I shot all of the photos and recorded the video well until around Sunday night, and stayed up until 2 AM editing all of the media. I had to get up and go to work in a few hours. Later on Monday evening, I had less than six hours to completely write the tutorial on Instructables and publish the entry by 11:59 PM for the contest deadline. I had to write an absurd amount of text to go into graphic detail of building the electronics, and had to make some last minute illustrations and photos for the instructions. I think it was around 11:30 or :45 PM that I hit “publish” and finished the tutorial. I somehow pulled it off.

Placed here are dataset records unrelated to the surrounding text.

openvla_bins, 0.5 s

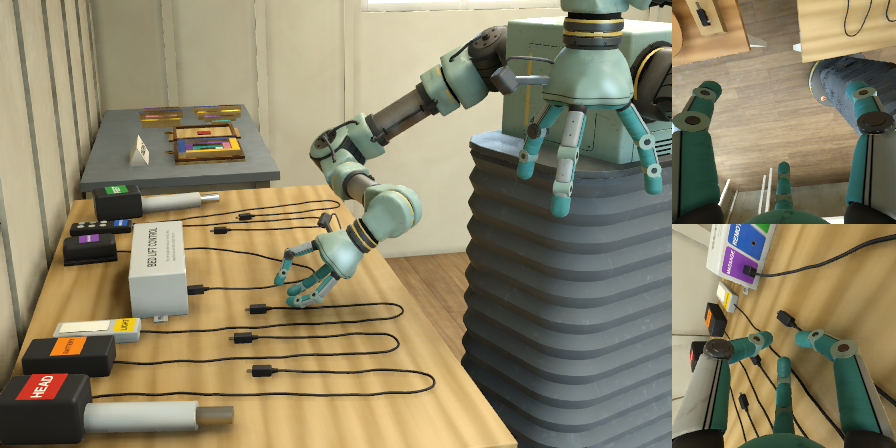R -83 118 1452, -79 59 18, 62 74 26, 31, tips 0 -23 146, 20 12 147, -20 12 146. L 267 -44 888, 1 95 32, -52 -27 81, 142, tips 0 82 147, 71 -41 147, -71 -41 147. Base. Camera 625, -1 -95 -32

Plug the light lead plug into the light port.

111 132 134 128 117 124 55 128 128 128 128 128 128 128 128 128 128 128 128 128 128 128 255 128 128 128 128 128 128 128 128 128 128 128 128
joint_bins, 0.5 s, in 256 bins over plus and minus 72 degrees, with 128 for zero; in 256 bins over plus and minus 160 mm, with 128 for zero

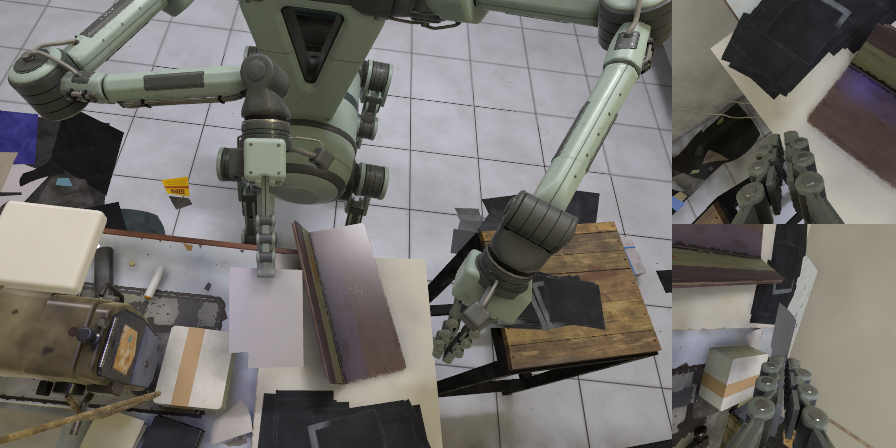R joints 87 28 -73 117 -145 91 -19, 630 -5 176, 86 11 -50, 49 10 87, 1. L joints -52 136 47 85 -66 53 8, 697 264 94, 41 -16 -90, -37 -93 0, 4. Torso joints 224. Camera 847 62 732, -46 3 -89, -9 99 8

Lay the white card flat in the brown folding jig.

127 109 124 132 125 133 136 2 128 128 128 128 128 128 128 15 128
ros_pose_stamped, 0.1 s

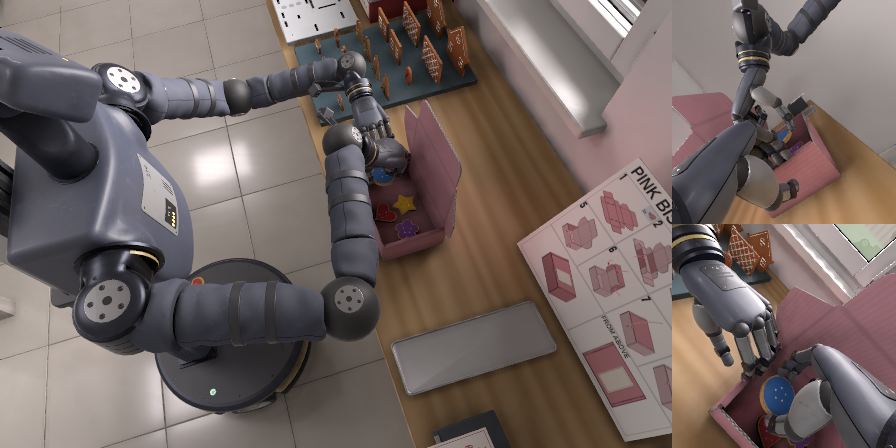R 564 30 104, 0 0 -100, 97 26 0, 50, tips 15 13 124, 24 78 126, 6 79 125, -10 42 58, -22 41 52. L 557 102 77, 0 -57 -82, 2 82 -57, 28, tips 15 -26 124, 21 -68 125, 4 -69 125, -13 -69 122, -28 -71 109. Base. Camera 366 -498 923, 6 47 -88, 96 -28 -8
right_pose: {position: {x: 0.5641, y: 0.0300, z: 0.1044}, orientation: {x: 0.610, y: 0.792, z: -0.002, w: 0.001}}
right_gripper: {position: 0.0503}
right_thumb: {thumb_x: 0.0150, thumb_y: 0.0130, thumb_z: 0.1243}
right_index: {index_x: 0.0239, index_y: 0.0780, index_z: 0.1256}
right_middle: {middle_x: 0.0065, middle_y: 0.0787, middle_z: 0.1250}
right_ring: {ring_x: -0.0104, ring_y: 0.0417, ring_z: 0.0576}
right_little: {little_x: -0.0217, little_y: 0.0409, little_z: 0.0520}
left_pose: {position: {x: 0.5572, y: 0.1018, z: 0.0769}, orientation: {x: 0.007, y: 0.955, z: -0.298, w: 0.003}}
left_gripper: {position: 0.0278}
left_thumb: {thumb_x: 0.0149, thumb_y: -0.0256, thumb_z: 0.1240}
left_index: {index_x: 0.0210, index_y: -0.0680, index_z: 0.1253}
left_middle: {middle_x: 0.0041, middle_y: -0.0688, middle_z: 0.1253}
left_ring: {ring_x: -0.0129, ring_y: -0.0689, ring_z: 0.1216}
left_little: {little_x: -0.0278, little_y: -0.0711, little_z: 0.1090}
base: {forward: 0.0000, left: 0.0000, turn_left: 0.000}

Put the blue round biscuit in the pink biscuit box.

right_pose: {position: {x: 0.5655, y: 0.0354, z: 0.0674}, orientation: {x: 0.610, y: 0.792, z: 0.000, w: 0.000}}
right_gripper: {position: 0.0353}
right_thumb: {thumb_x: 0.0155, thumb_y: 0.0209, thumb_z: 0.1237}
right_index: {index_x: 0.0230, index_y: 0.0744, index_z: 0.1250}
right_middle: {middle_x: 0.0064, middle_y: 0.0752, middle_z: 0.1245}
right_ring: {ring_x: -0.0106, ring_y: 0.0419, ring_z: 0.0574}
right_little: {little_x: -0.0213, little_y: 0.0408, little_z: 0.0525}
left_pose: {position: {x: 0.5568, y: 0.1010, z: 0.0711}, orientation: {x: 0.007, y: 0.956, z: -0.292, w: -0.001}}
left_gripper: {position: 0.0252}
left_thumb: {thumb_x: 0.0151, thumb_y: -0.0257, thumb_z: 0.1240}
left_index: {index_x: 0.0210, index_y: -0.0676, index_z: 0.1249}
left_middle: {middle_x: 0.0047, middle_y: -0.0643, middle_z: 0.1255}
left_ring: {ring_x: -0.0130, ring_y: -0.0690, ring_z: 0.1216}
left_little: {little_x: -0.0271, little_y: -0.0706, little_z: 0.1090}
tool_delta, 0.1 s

The whole project was released on social media the next day — to lukewarm reaction, surprise surprise. I noticed something was inherently wrong when the work-in-progress photos in Instagram and Facebook got more likes and comments than the final refined project. Something definitely wasn’t right. I subsequently created an entry for this on LEGO Ideas, which is kind of like Kickstarter: people can submit ideas for original LEGO creations, and when 10,000 votes are reached, the company will personally review the idea and potentially make arrangements for marketing it as a real toy. Of course, you don’t have to pay any money — people simply have to log in and vote. I’m hoping LEGO Group will eventually pick this up as a real product to sell, with some improvements, mind you. Naturally, I wouldn’t recommend using this as an actual prop gun or a movie replica for conventions (like the Force FX Lightsabers), rather this would make a good display model to keep on a shelf in a glass case. Don’t run around playing with this in the backyard — you’ll probably break it. I’m pretty sure this even qualifies as being an assault rifle in the state of California.

Looking back, I don’t regret seemingly wasting my entire summer of 2014 perfecting this project. I was certainly a unique learning experience, which paved the way for further electronics creations such as the Super Mario Power-ups. Not to mention, prior to learning how to use Arduino and build circuits I’d do everything very poorly and crude — such as my giant NES controller. Now that I have a further understanding of microcontrollers and how to assemble small circuits, I plan on rebuilding the innards of the NES controller to be more sophisticated and stronger. I also look forward to getting my own circuit boards printed and manufactured, rather than having to painstakingly build them from scratch. Perhaps I’ll get some kind of universal barebones Arduino circuit made in bulk, so I can create a variety of electronic LEGO trinkets using the same sort of technology as my Blaster’s inner brain.